Quant à sa forme, elle doit être considérée comme suffisamment précise au vu des exigences posées ci-dessus. Le fait qu'un montant précis de la créance revendiquée n'a pas été indiqué n'entraîne notamment pas l'irrecevabilité de la revendication. Pour le reste, la créance revendiquée est très précisément désignée par la banque. La cession de la créance en faveur de la banque est en outre justifiée par une pièce, laquelle, contrairement à ce que soutient la plaignante, est parfaitement lisible et claire. Enfin, dans la mesure où la validité de cette cession devait être contestée au fond par la plaignante, la question ressortit à la compétence du juge civil et non de la Chambre de céans. En conclusion, la revendication de la banque est valable à la forme.
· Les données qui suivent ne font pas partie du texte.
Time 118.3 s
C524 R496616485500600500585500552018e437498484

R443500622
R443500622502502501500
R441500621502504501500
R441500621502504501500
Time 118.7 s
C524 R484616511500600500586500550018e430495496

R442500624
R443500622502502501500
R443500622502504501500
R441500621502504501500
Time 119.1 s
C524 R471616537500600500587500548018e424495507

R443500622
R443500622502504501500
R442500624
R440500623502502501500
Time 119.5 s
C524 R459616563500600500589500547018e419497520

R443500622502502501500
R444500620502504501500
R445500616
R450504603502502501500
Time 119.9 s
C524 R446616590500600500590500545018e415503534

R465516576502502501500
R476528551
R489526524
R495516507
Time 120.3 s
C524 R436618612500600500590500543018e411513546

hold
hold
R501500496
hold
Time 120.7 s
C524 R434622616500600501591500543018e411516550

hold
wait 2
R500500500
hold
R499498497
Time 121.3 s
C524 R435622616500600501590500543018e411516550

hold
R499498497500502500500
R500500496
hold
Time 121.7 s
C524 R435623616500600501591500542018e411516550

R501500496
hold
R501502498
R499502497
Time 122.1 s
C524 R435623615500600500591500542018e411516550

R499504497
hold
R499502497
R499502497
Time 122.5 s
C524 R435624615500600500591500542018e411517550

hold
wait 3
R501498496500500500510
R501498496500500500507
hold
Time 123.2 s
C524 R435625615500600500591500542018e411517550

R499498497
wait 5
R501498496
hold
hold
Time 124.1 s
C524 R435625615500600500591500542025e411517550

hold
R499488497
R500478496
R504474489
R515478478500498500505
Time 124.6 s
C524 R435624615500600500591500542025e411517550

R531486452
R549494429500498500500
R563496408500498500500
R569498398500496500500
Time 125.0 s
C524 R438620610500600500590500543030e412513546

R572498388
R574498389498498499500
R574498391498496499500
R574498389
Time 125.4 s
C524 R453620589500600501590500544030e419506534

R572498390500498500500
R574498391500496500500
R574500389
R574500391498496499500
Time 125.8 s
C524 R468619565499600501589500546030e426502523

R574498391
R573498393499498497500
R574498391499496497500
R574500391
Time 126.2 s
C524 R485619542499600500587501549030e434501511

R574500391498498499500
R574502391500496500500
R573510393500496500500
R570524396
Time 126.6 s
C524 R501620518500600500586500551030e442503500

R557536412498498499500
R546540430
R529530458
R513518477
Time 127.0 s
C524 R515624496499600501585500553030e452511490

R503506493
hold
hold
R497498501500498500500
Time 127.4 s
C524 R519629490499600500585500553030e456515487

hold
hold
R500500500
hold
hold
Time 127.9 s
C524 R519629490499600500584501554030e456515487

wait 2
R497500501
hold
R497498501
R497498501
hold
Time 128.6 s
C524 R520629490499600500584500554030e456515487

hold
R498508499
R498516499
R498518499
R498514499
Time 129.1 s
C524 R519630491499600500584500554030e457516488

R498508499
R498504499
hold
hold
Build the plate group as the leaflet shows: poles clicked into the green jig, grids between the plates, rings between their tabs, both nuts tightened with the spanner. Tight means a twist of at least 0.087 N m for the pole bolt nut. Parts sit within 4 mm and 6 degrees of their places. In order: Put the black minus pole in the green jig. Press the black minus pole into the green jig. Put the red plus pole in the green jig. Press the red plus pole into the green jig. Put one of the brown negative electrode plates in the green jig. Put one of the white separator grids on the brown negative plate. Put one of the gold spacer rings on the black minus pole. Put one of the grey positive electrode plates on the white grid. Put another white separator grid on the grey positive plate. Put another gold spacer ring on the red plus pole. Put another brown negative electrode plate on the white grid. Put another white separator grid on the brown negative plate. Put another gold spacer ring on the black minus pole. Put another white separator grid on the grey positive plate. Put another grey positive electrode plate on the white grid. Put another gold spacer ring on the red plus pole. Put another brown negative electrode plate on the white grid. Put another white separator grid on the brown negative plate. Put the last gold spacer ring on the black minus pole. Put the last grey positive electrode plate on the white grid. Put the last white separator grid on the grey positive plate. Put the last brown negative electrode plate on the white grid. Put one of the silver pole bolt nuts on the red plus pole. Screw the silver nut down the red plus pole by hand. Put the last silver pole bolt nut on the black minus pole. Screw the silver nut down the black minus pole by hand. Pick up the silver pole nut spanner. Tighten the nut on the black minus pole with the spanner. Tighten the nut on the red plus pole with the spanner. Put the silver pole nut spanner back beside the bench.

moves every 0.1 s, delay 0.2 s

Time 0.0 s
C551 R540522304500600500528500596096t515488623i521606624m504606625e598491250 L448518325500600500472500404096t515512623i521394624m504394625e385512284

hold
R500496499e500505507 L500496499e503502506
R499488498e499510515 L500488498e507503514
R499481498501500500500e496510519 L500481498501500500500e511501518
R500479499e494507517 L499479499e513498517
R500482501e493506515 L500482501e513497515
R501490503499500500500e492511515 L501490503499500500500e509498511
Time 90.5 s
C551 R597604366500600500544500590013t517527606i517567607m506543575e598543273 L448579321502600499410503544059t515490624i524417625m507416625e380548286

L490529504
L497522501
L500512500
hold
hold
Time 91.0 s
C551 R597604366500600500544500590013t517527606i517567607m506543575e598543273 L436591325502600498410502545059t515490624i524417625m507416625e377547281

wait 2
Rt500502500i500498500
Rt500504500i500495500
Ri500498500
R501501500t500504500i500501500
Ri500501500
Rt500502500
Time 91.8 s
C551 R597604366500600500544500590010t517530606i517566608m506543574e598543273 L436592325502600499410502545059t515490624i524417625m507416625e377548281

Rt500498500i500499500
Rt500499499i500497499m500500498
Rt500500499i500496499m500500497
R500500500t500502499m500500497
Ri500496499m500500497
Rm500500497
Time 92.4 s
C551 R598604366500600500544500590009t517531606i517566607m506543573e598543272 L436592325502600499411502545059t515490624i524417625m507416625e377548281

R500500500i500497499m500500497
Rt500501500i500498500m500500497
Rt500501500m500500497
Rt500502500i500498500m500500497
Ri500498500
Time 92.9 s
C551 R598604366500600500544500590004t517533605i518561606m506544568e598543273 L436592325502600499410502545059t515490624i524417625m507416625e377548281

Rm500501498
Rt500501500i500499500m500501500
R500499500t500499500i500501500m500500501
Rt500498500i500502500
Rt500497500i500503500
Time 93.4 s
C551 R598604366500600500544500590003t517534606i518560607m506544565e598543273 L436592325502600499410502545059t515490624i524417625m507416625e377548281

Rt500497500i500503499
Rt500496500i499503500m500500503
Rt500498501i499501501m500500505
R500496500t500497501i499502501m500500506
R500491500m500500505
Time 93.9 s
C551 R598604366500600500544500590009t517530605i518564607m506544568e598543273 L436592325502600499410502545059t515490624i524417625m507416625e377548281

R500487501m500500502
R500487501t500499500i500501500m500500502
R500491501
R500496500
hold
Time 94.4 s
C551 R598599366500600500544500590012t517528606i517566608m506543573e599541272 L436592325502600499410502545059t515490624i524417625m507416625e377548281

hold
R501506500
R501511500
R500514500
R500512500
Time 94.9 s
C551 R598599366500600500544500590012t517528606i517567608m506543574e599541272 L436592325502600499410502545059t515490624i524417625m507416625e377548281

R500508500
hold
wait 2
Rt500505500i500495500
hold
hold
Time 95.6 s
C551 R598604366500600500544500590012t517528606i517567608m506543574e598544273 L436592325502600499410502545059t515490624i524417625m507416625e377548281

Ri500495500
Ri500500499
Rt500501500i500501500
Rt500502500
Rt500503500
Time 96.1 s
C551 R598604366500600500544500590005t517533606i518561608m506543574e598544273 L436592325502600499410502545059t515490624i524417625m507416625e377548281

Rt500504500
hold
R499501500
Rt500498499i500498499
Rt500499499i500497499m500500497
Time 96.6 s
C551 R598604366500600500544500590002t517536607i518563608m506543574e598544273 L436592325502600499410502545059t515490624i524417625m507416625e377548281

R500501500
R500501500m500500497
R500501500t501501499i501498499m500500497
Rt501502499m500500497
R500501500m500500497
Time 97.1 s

En définitive, la plainte, infondée, sera rejetée.

3. La procédure devant l'autorité de surveillance est gratuite (art. 20a al. 2 ch. 5 LP; art. 61 al. 2 let. a OELP) et ne donne pas lieu à l'allocation de dépens (art. 62 al. 2 OELP).

* * * * *


PAR CES MOTIFS,
La Chambre de surveillance :

A la forme :

Déclare recevables les plaintes de l'AFC contre les décisions de l'Office d'ouvrir la procédure de revendication à B______, dans le cadre des poursuites n° 7______, n° 8______ et n° 10______ en validation des séquestres n° 5______, n° 6______ et n° 9______ à l'encontre de A______, et de fixer à celle-ci un délai pour agir devant le juge civil en revendication des loyers versés pour la location de la parcelle n° 3______/1______ (anciennement numérotée 3______/2______) de la commune de D______, propriété de A______.

Au fond :

Les rejette.

Siégeant :

Monsieur Jean REYMOND, président; Messieurs Alexandre BÖHLER et
Anthony HUGUENIN, juges assesseurs; Madame Elise CAIRUS, greffière.

Le président :

Jean REYMOND

 

La greffière :

Elise CAIRUS

 

 

 

Voie de recours :

Le recours en matière civile au sens de l’art. 72 al. 2 let. a de la loi sur le Tribunal fédéral du 17 juin 2005 (LTF; RS 173.110) est ouvert contre les décisions prises par la Chambre de surveillance des Offices des poursuites et des faillites, unique autorité cantonale de surveillance en matière de poursuite pour dettes et faillite (art. 126 LOJ). Il doit être déposé devant le Tribunal fédéral, 1000 Lausanne 14, dans les dix jours qui suivent la notification de l'expédition complète de la présente décision (art. 100 al. 1 et 2 let. a LTF) ou dans les cinq jours en matière de poursuite pour effets de change (art. 100 al. 3 let. a LTF). L’art. 119 al. 1 LTF prévoit que si une partie forme un recours ordinaire et un recours constitutionnel, elle doit déposer les deux recours dans un seul mémoire. Le recours doit être rédigé dans une langue officielle, indiquer les conclusions, en quoi l'acte attaqué viole le droit et les moyens de preuve, et être signé (art. 42 LTF).

Le recours doit être adressé au Tribunal fédéral, 1000 Lausanne 14.